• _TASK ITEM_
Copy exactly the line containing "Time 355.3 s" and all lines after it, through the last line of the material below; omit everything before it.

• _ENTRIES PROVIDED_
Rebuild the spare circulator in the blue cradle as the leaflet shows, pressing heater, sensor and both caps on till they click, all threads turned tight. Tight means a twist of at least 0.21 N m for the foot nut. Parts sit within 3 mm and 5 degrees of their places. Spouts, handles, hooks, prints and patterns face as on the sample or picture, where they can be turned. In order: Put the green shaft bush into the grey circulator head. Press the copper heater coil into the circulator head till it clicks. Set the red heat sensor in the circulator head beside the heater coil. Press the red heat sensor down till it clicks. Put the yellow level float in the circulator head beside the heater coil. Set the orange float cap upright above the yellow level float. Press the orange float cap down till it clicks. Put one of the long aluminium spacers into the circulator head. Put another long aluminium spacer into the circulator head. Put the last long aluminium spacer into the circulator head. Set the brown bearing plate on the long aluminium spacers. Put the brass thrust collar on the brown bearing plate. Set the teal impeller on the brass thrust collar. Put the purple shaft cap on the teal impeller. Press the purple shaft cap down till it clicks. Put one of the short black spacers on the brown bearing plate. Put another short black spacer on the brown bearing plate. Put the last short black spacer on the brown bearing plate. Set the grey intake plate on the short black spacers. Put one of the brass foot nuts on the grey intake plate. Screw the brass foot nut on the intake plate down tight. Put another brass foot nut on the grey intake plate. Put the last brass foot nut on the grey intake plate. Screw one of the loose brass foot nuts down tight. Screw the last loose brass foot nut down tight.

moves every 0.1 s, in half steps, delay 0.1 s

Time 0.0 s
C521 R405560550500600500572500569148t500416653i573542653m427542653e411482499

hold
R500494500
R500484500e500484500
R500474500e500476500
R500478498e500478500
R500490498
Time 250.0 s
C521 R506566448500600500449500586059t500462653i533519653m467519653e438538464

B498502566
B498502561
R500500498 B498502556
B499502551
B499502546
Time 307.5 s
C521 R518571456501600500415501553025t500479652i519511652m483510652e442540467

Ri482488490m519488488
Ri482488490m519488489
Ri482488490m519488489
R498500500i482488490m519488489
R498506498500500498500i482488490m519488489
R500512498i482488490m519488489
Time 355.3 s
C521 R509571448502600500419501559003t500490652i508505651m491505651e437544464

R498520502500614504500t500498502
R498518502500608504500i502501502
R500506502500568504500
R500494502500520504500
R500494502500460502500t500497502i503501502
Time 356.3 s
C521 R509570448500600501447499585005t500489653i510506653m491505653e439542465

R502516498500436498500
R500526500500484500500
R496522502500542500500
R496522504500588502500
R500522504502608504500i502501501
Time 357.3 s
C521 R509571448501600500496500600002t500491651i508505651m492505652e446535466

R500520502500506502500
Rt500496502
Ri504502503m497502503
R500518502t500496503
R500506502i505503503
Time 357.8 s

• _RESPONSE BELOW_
Time 355.3 s
C521 R509571448502600500419501559003t500490652i508505651m491505651e437544464

R498520502500614504500t500498502
R498518502500608504500i502501502
R500506502500568504500
R500494502500520504500
R500494502500460502500t500497502i503501502
Time 356.3 s
C521 R509570448500600501447499585005t500489653i510506653m491505653e439542465

R502516498500436498500
R500526500500484500500
R496522502500542500500
R496522504500588502500
R500522504502608504500i502501501
Time 357.3 s
C521 R509571448501600500496500600002t500491651i508505651m492505652e446535466

R500520502500506502500
Rt500496502
Ri504502503m497502503
R500518502t500496503
R500506502i505503503
Time 357.8 s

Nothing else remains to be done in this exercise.